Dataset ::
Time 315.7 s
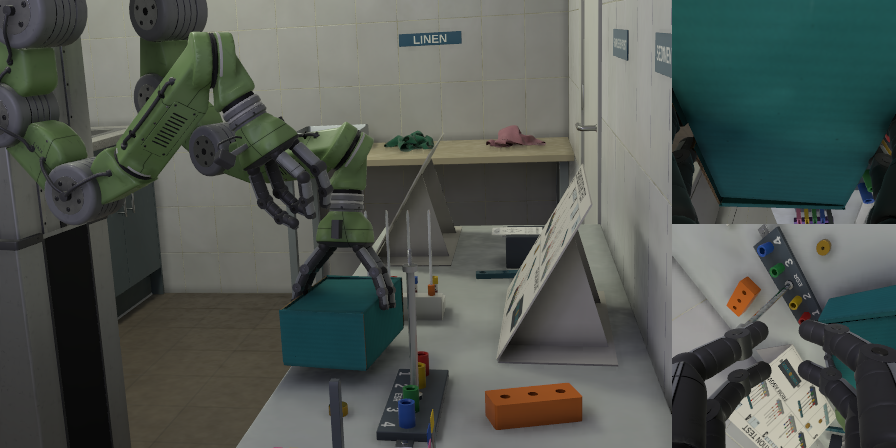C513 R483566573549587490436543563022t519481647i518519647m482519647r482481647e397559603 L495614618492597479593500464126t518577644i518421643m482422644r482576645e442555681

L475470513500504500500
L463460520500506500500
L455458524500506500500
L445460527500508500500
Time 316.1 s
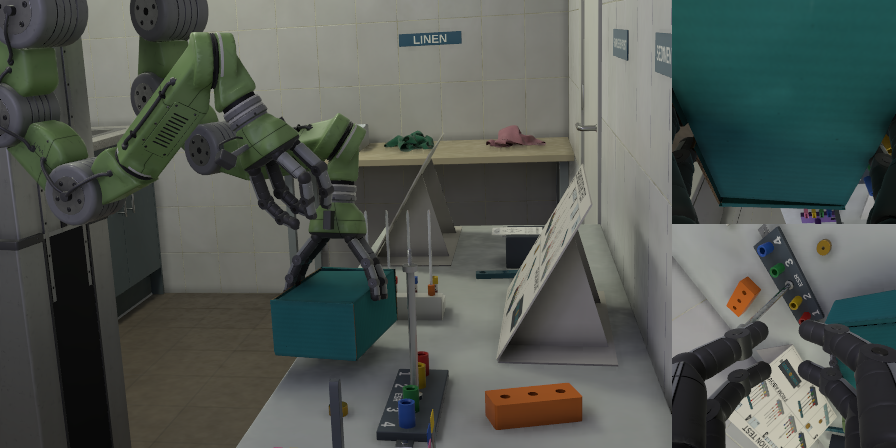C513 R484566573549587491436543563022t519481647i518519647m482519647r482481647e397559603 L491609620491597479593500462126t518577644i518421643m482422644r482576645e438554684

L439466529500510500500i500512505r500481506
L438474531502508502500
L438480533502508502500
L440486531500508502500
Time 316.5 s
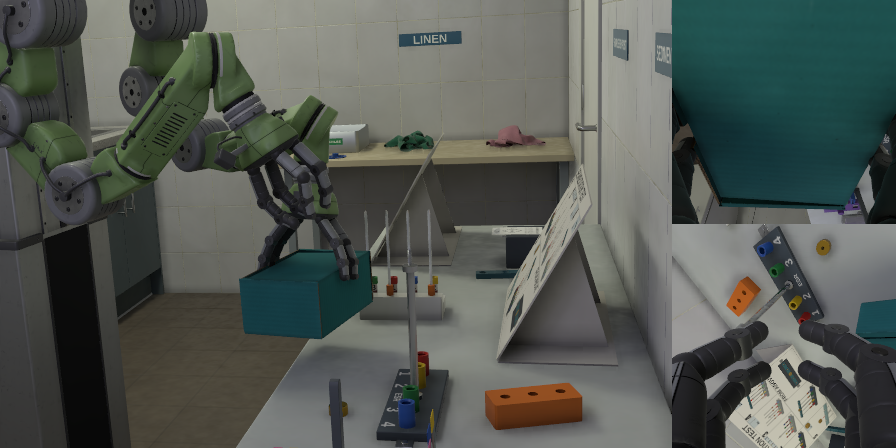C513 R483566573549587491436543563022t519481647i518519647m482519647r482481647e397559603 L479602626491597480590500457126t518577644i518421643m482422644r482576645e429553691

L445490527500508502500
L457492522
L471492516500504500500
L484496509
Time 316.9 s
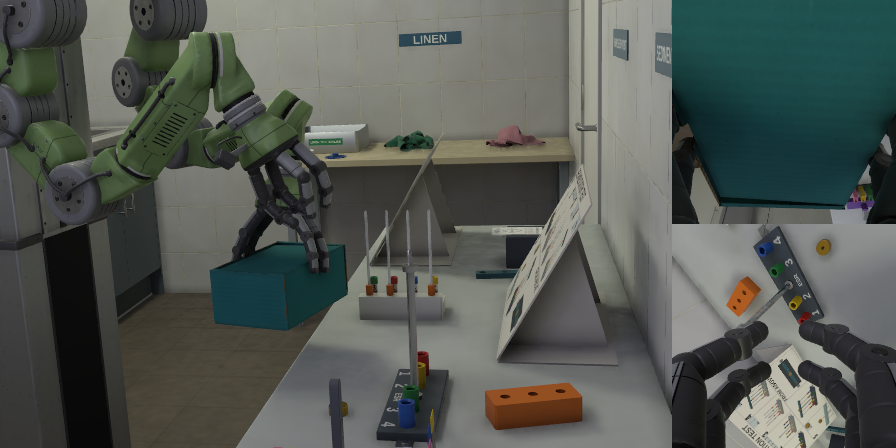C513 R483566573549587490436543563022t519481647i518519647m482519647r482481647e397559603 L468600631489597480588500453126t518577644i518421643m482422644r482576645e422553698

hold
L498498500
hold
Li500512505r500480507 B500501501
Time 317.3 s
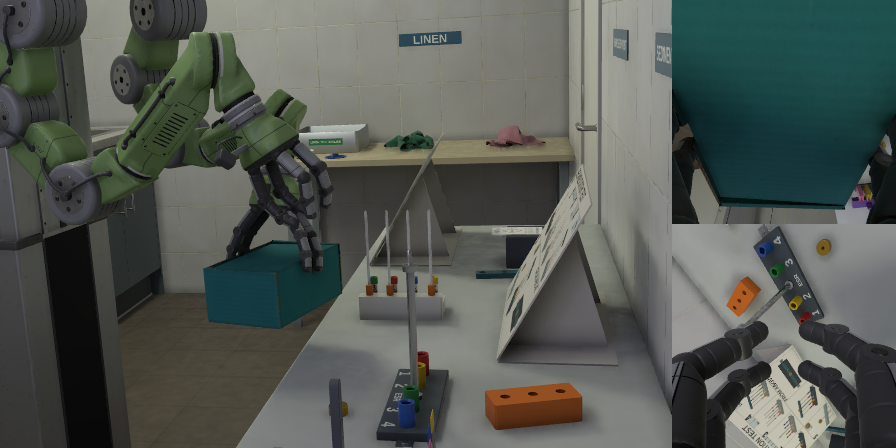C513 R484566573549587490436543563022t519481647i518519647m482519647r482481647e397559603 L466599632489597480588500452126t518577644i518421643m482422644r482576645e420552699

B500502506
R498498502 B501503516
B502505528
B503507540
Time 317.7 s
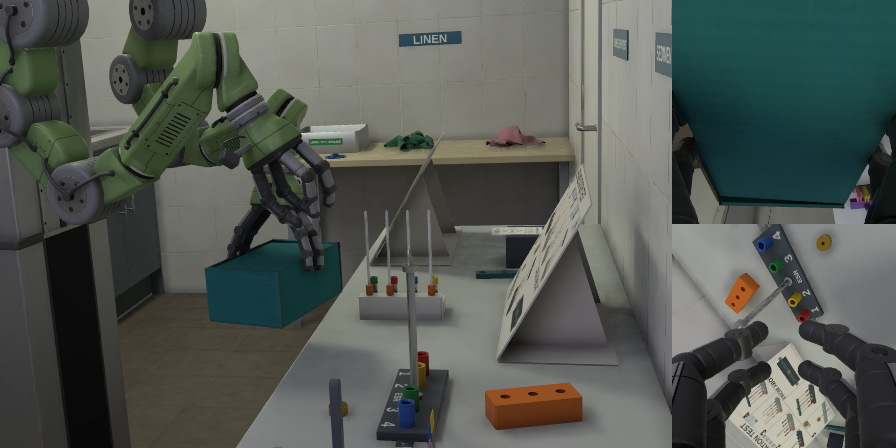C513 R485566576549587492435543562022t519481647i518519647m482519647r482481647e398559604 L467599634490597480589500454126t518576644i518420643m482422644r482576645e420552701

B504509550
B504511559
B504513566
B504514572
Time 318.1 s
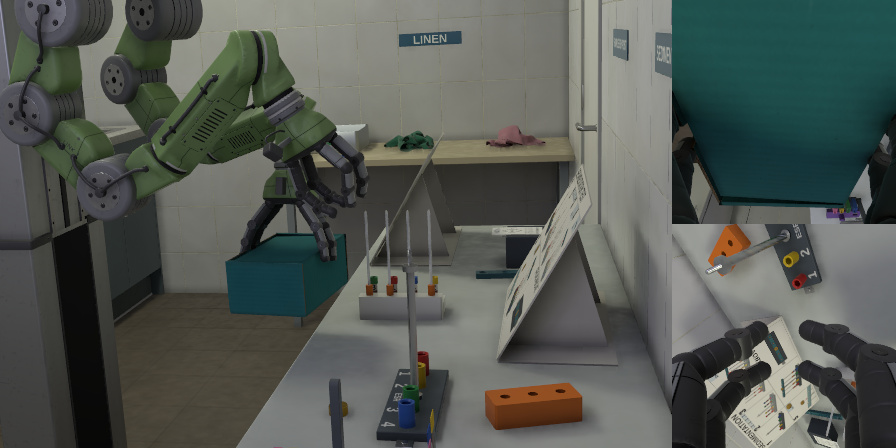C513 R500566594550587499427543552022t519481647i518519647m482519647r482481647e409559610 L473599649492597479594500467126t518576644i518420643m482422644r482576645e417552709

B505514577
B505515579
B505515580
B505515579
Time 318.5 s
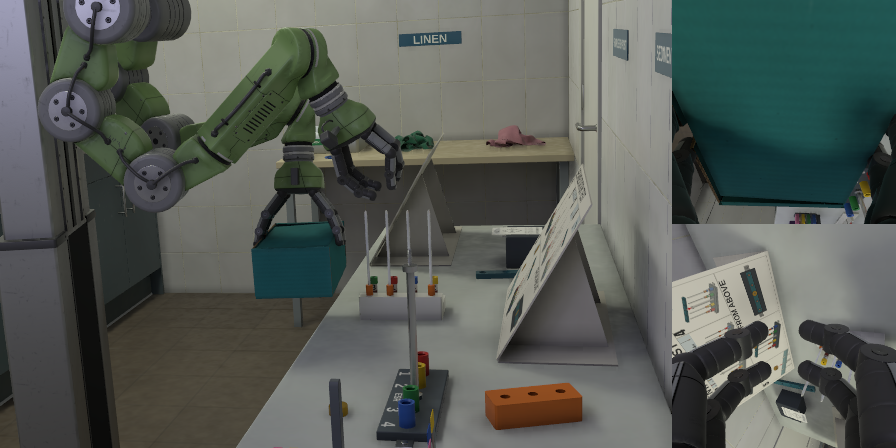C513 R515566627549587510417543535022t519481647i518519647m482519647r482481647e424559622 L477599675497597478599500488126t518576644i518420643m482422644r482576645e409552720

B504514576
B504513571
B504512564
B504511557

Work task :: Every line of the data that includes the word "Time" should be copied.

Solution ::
Time 315.7 s
Time 316.1 s
Time 316.5 s
Time 316.9 s
Time 317.3 s
Time 317.7 s
Time 318.1 s
Time 318.5 s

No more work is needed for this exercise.